En el año 2006, desde la administración ugandesa se informaba de que los casos de infección de VIH habían disminuido, al mismo tiempo que se había conseguido elevar la edad de inicio en las prácticas sexuales, heterosexuales se entiende. Estos datos, que se publicaron sin ninguna verificación, fueron enseguida propagados por la administración norteamericana y sus valedores de las sectas cristinas fundamentalistas, Iglesia católica incluida, para demostrar que la abstinencia sexual era el arma más eficaz para impedir el crecimiento de la pandemia, en detrimento de la potenciación del uso del preservativo. Estas nefastas políticas fueron monopolizadas por la secta vaticanista para incrementar sus mensajes contra el uso del preservativo, esta vez no bajo el prisma moral, sino, y muy cínicamente, con el pretexto pseudocientífico de que la abstinencia es el mejor arma contra la transmisión del VIH. Y así esta idea fue ampliamente difundida en todos los mensajes que sus dirigentes emitían, en los llamados viajes apostólicos, a la población africana, diezmada por la pandemia y las políticas económicas genocidas de los países ricos.

La ausencia de datos sobre el incremento de las infecciones y sus vías de transmisión es y ha sido una constante en la pandemia del sida. Si en los países occidentales, que se supone más avanzados en cuanto a libertades sexuales, es costosa la recogida de datos por la homofobia imperante, o por la moralina con que se observan las prácticas sexuales no normativas, en países como Uganda, donde no hay medios para la recolección de estos datos (y donde hay una gran tradición homofóbica importada en gran medida por las creencias cristianas, mayoritarias en el país), hay aún más dudas sobre la fiabilidad de esos resultados.

En Uganda, la homosexualidad está castigada con penas de prisión de hasta 14 años y, en la actualidad, su parlamento está estudiando aumentar el castigo hasta la pena de muerte. Una de las formas más transmisibles del VIH es la penetración anal, práctica, por otra parte, que goza de gran predicamento en las relaciones homosexuales entre hombres, pero que está sujeta a duros castigos legales (por no hablar de su rechazo social); en estas circunstancias, ¿cómo se puede dar la más mínima fiabilidad a los datos que se publicitan?
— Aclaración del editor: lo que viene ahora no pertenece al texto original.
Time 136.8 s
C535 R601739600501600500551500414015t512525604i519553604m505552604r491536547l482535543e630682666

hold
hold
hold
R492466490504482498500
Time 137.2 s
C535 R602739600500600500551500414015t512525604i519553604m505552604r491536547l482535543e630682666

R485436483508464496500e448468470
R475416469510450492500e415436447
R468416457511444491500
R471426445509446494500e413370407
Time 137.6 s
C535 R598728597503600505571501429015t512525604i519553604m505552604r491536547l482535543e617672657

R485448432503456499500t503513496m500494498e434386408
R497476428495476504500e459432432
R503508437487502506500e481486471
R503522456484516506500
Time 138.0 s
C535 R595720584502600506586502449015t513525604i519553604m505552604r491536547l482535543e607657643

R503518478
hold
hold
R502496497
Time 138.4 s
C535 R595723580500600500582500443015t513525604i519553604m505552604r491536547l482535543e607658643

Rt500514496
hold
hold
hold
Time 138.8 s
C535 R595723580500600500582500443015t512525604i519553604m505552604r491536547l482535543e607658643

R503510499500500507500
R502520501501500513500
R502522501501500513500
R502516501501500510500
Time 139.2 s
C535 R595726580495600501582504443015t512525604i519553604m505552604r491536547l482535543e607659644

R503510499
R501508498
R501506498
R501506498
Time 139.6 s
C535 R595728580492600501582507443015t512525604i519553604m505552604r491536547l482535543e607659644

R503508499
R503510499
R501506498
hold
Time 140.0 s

El Vaticano y sus sicarios han hecho del continente africano el campo de batalla para su última cruzada antisexual; sus mensajes, no solo pro abstinencia, sino tales como «los condones no evitan el sida», son, sin lugar a dudas, un claro ejemplo de políticas criminales, con presupuestos racistas y fomentadores de odio; estos mensajes no son condenados por las administraciones públicas a pesar de su ausencia de criterios científicos. De nuevo la ausencia de políticas anti homofóbicas, o la existencia de políticas antianales, siguen produciendo injusticia, sufrimiento y muerte.